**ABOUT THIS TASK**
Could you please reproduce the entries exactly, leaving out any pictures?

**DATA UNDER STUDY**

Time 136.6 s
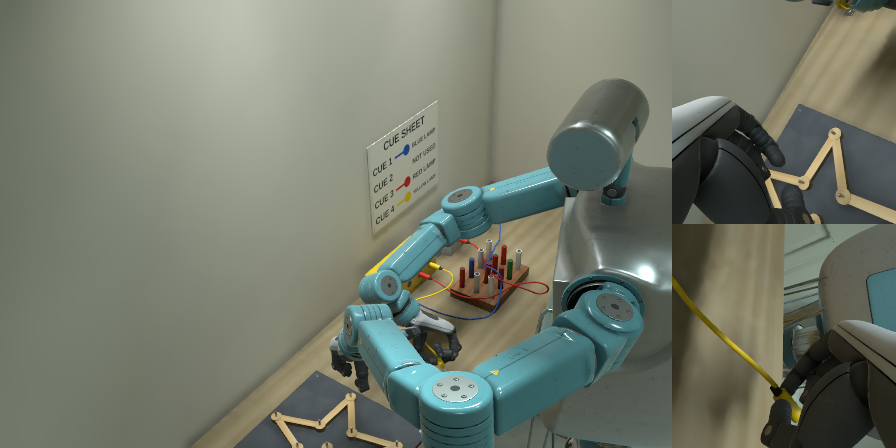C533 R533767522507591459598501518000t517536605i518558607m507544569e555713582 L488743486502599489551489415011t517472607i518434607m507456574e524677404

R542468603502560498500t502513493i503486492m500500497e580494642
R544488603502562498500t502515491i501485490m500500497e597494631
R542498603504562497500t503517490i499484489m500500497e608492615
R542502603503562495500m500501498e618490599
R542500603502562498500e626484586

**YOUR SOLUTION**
Time 136.6 s
C533 R533767522507591459598501518000t517536605i518558607m507544569e555713582 L488743486502599489551489415011t517472607i518434607m507456574e524677404

R542468603502560498500t502513493i503486492m500500497e580494642
R544488603502562498500t502515491i501485490m500500497e597494631
R542498603504562497500t503517490i499484489m500500497e608492615
R542502603503562495500m500501498e618490599
R542500603502562498500e626484586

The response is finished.